„Thinking with your hands“: students visualise production processes in the automotive industry and redesign them using the LEGO® Serious Play method. (Photos: HSN)
Home | LEGO® Serious Play Workshop at HSN: Students design production processes for Industry 5.0
28 January 2026
On 23 January, a LEGO® Serious Play workshop was once again held at the University of Applied Sciences (HSN) as part of the R&D Management module. The event was organised and moderated by students on the Industrial Engineering and Management (WIM) and Product Engineering and Production (PEP) Master's degree courses.
„Thinking with your hands“: students visualise production processes in the automotive industry and redesign them using the LEGO® Serious Play method. (Photos: HSN)

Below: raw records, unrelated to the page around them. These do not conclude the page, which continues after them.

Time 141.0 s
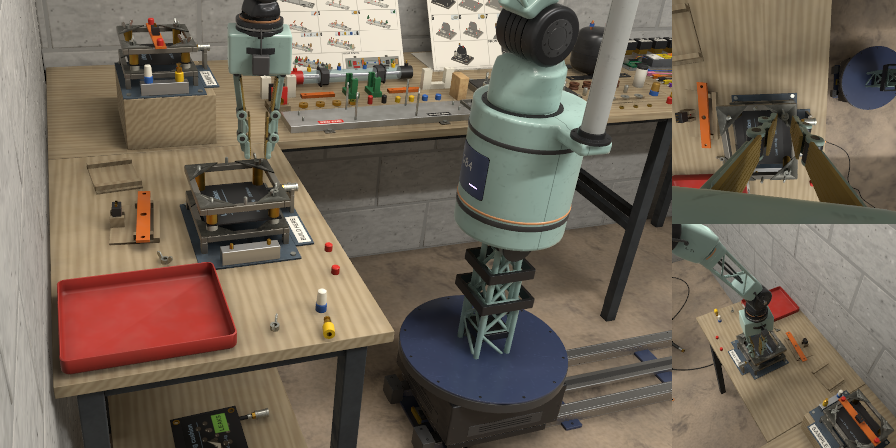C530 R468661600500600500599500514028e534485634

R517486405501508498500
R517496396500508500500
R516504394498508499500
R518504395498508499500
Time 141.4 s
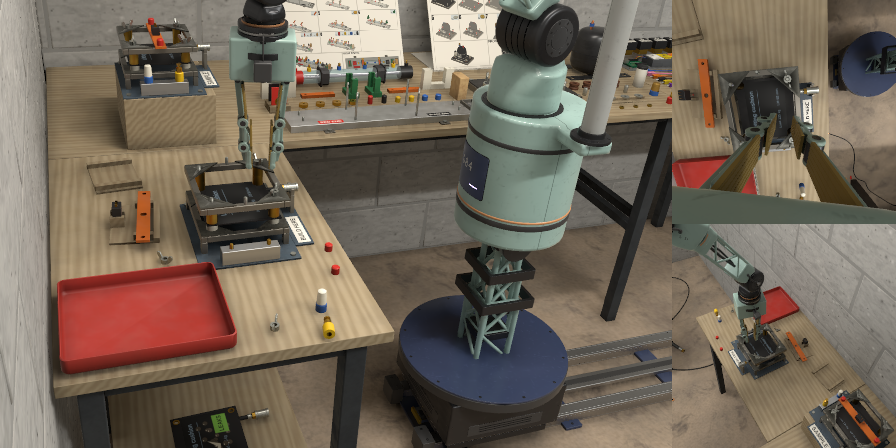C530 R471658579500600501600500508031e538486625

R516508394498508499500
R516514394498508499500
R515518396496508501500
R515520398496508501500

After an intensive skills-building phase, the participants - mainly students on the bachelor's degree programme in mechanical engineering - dedicated themselves to a practical task: a production process step from automotive manufacturing that they had chosen themselves was to be mapped using LEGO® models and further developed for the future in line with Industry 5.0. The focus was particularly on customer centricity, human-machine collaboration and an increase in efficiency and sustainability.
The LEGO® Serious Play method is a scientifically based moderation and creative method that is successfully used in companies for strategy development, team building and problem solving. By building metaphors with LEGO® bricks, complex relationships are visualised, 100% participation of all participants is made possible and unconscious knowledge is activated.
Under the guiding principle of „thinking with your hands“ (hand-brain principle), the participants developed creative, application-oriented concepts for optimising production processes. Modern technologies such as artificial intelligence, collaborative robots (cobots) and digital twins played a central role in the discussions surrounding the models built. These were seen as supporting tools to relieve employees, promote creative activities and enable personalised and more sustainable products.
The workshop impressively illustrated how the principles of Industry 5.0 - including human-machine interaction, customer integration, ergonomics, modularity, resilience and sustainable value creation - can already be taught and experienced in a practical way today. Topics such as supply chain design and the derivation of suitable key performance indicators (KPIs) for evaluating robust production systems were also included in the results.